Digital Certificate Types

There are four types of certificates, as described in Table 26-14.

Table 26-14  Certificate types
Type Definition Description

Self-signed certificate

A self-signed certificate, which is also called root certificate, is issued by an entity to itself. In this certificate, the issuer name and subject name are the same.

If an applicant fails to apply for a local certificate from the CA, it can generate a self-signed certificate. The self-signed certificate issuing process is simple.

Huawei devices do not support lifecycle management (such as certificate renewal and revocation) for self-signed certificates.

CA certificate

CA's own certificate. If a PKI system does not have a hierarchical CA structure, the CA certificate is the self-signed certificate. If a PKI system has a hierarchical CA structure, the top CA is the root CA, which owns a self-signed certificate.

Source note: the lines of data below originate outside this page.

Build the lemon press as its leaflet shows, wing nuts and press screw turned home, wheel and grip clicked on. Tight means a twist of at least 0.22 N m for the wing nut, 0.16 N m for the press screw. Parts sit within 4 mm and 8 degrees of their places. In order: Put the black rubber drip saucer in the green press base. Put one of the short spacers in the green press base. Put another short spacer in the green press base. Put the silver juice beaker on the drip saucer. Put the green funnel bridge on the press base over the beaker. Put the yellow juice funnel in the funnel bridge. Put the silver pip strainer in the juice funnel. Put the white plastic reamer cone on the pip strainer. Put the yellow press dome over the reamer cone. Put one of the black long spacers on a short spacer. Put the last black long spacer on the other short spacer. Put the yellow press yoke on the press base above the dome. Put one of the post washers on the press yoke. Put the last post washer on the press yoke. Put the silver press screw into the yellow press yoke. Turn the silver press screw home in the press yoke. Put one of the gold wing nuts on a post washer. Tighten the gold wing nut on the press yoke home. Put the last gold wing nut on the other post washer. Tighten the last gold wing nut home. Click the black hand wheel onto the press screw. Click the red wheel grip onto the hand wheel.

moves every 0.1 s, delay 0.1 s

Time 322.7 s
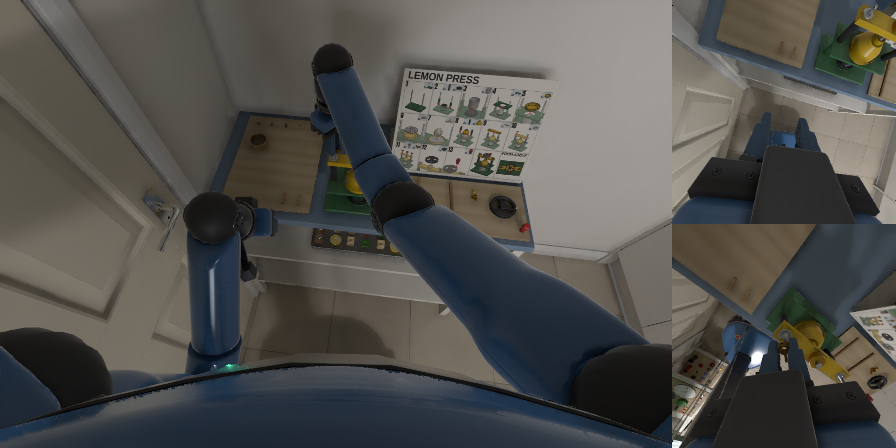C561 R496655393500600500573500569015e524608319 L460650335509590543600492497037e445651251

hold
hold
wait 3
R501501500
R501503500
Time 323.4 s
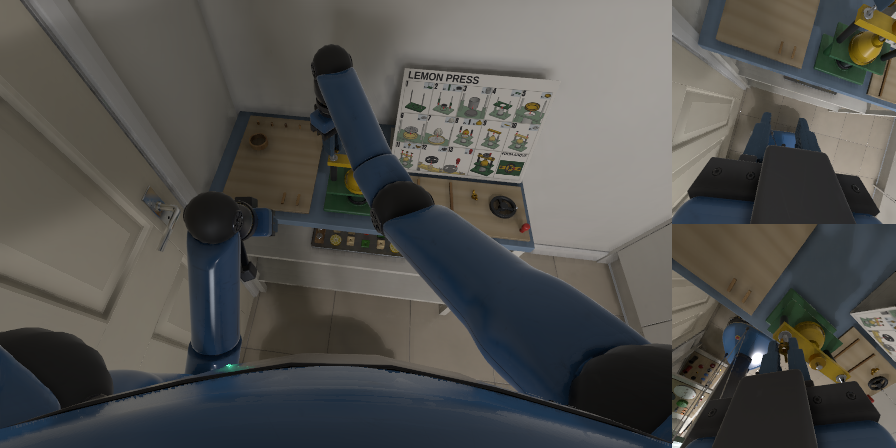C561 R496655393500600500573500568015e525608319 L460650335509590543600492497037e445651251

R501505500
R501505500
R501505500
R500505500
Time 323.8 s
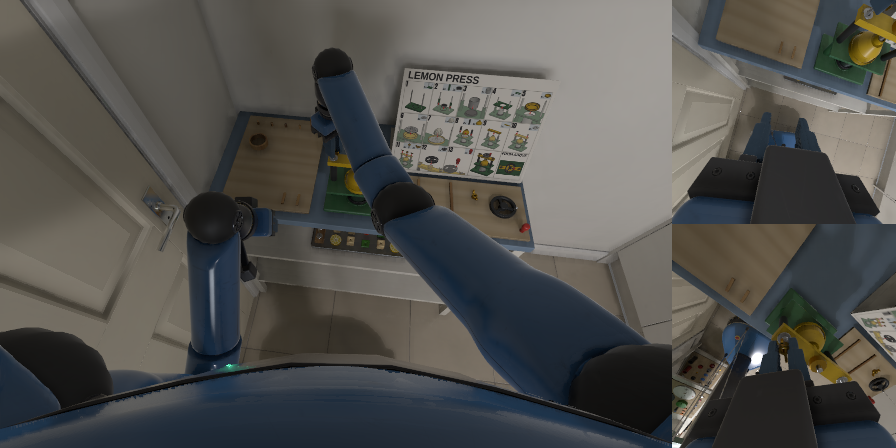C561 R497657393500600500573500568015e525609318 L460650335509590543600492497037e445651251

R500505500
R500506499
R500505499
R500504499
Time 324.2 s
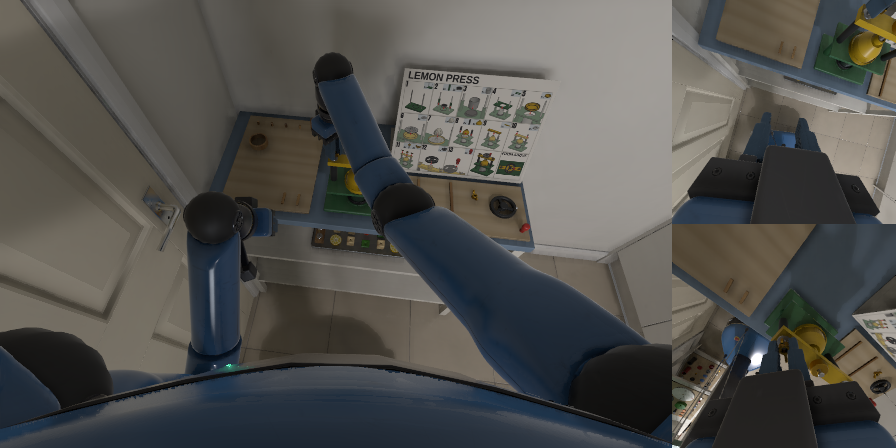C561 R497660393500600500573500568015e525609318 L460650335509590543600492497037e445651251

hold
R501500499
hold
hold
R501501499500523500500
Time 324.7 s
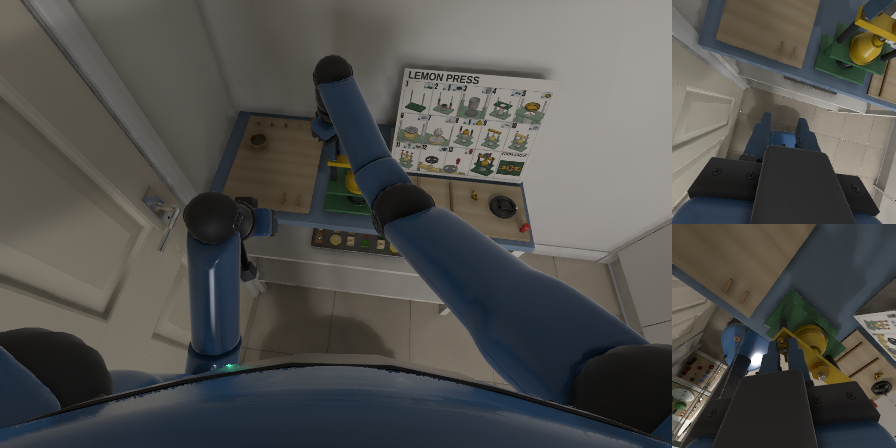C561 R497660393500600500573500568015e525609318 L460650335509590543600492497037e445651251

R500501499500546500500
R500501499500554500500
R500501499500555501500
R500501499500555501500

An applicant trusts a CA by verifying its digital signature. Any applicant can obtain the CA's certificate (including the public key) to verify the local certificate issued by the CA.

Local certificate

A certificate issued by a CA to the applicant.

-

Local device certificate

A certificate issued by a device to itself according to the certificate issued by the CA. The issuer name in the certificate is the CA server's name.

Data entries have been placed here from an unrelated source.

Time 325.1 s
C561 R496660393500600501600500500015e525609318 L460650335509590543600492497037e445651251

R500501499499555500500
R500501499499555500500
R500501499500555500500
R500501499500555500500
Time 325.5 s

If an applicant fails to apply for a local certificate from the CA, it can generate a local device certificate. The local device certificate issuing process is simple.

Certificate Formats

Three certificate formats are supported, as described in Table 26-15.

Table 26-15  Certificate formats
Format Description Description

PKCS#12

Saves certificate files in binary format, including or excluding the private key. The commonly used file name extensions include .P12 and .PFX.

If the file name extension of a certificate is .CER or .CRT, use the Notepad to open this certificate and check the certificate content to differentiate the certificate format.

  • If the certificate starts with "-----BEGIN CERTIFICATE-----" and ends with "-----END CERTIFICATE-----", the certificate format is PEM.
  • If the certificate content is displayed as garbled characters, the certificate format is DER.

DER

Saves certificate files in binary format, excluding the private key. The commonly used file name extensions include .DER, .CER, and .CRT.

PEM

Saves certificate files in ASCII format, including or excluding the private key. The commonly used file name extensions include .PEM, .CER, and .CRT.

PKI System Structure

As shown in Figure 26-24, a PKI system consists of the end entity, certificate authority (CA), registration authority (RA), and certificate/certificate revocation list (CRL) storage database.

Figure 26-24  PKI system structure

  • End entity

    An end entity, or PKI entity, is the end user of PKI products or services. It can be an individual, an organization, a device (for example, a router or firewall), or process running on a computer.

  • Certificate Authority (CA)

    The CA is the trusted entity that issues and manages digital certificates. The CA is an authoritative, trustable, and fair third-party organization. Generally, a CA is a server, for example, a server running Windows Server 2008.

    Figure 26-25 shows a hierarchical CA. The CA on the top of the hierarchy is the root CA and the others are subordinate CAs.

    • The root CA is the first CA (trustpoint) in the PKI system. It issues certificates to subordinate CAs, computers, users, and services. In most certificate-based applications, the root CA can be traced through the certificate chain. The root CA holds a self-signed certificate.

    • A subordinate CA can only obtain a certificate from its upper-level CA. The upper-level CA can be the root CA or another subordinate CA authorized by the root CA to issue certificates. The upper-level CA is responsible issuing and managing certificates of lower-level CAs, and the CAs at the bottom issue certificates to end entities. For example, CA 2 and CA 3 are subordinate CAs, holding the certificates issued by CA 1, and CA 4, CA 5, as well as CA 6 are also subordinate CAs, holding the certificates issued by CA 2.

    When a PKI entity trusts a CA, the trust is derived along the certificate chain. A certificate chain is a set of certificates from the end entity to the root certificate. When a PKI entity in communication receives a certificate to be authenticated, the PKI entity verifies each issuer along the certificate chain.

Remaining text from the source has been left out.